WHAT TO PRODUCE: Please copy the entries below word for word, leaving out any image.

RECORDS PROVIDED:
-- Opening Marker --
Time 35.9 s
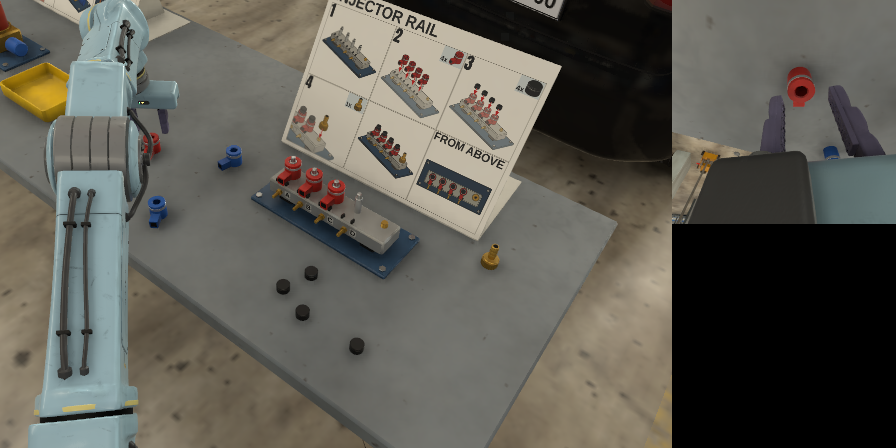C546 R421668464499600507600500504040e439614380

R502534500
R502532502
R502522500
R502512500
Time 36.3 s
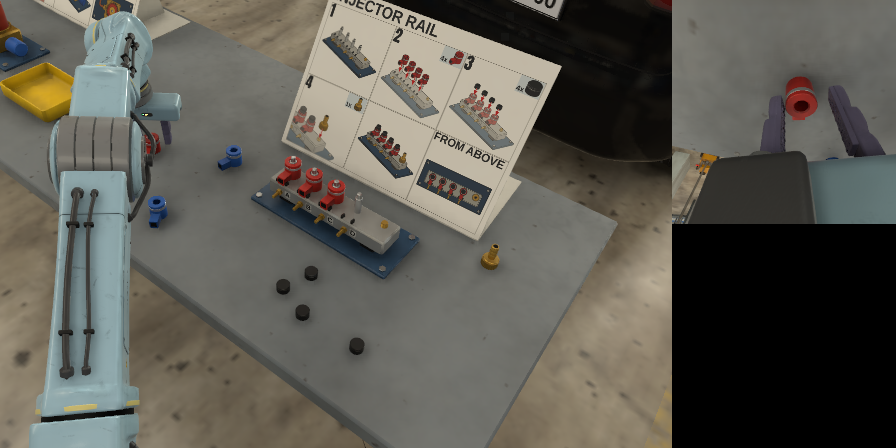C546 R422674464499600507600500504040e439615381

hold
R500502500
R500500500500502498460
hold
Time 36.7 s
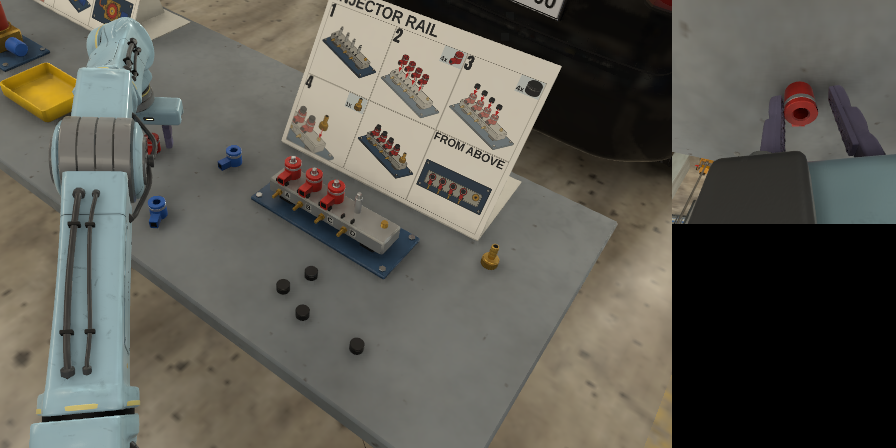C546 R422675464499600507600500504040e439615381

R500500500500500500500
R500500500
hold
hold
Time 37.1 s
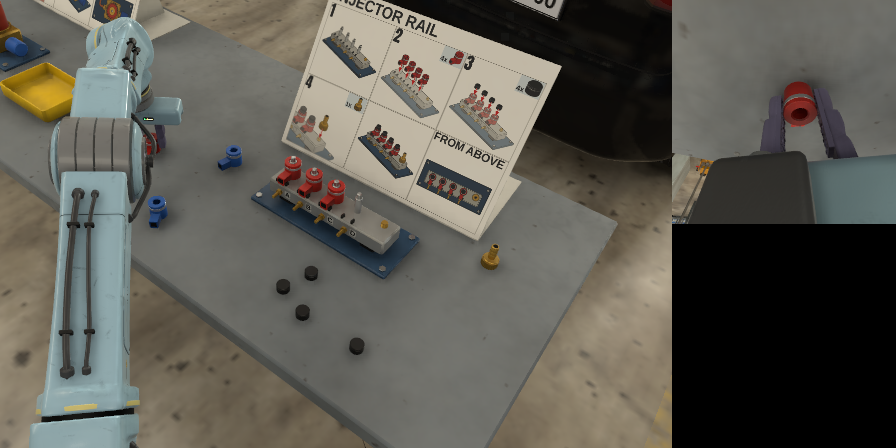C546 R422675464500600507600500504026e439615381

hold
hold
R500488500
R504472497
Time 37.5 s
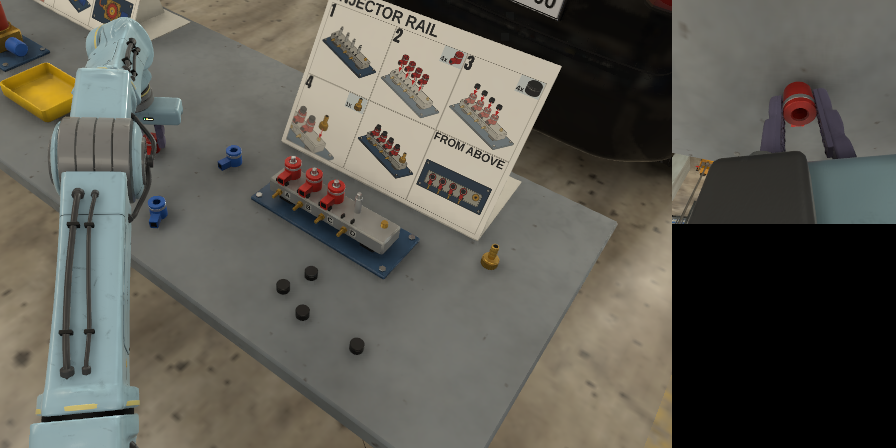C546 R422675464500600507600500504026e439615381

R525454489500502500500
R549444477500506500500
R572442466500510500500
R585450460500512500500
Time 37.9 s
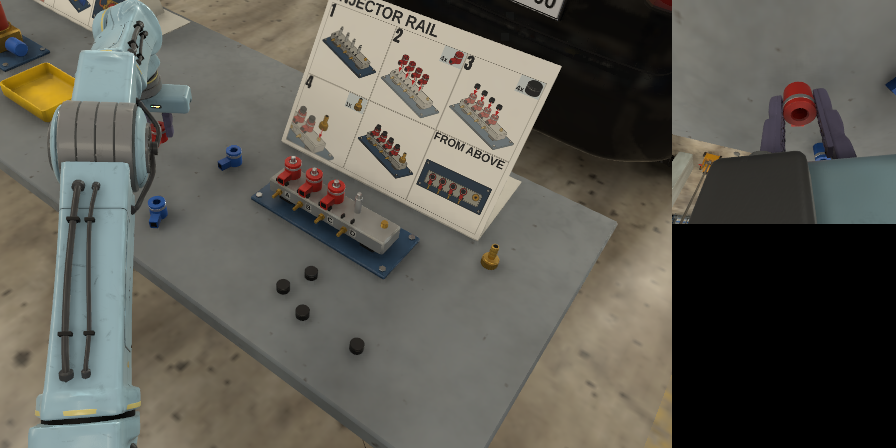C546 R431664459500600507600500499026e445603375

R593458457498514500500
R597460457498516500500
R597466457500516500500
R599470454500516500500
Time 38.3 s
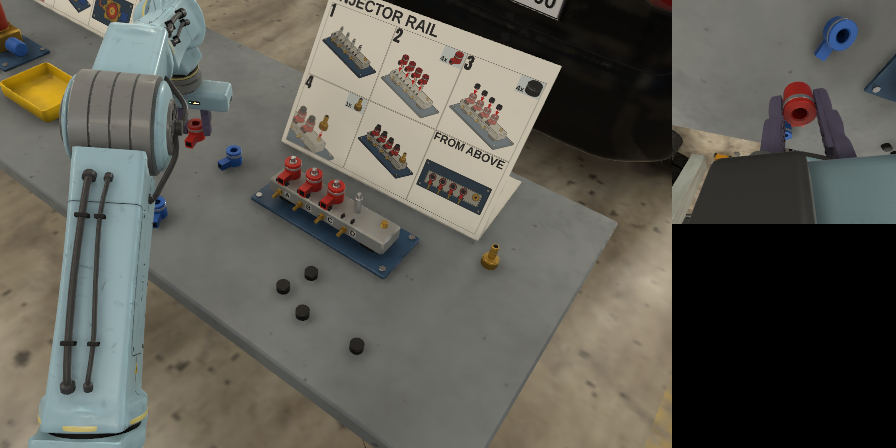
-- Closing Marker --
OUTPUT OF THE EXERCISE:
Time 35.9 s
C546 R421668464499600507600500504040e439614380

R502534500
R502532502
R502522500
R502512500
Time 36.3 s
C546 R422674464499600507600500504040e439615381

hold
R500502500
R500500500500502498460
hold
Time 36.7 s
C546 R422675464499600507600500504040e439615381

R500500500500500500500
R500500500
hold
hold
Time 37.1 s
C546 R422675464500600507600500504026e439615381

hold
hold
R500488500
R504472497
Time 37.5 s
C546 R422675464500600507600500504026e439615381

R525454489500502500500
R549444477500506500500
R572442466500510500500
R585450460500512500500
Time 37.9 s
C546 R431664459500600507600500499026e445603375

R593458457498514500500
R597460457498516500500
R597466457500516500500
R599470454500516500500
Time 38.3 s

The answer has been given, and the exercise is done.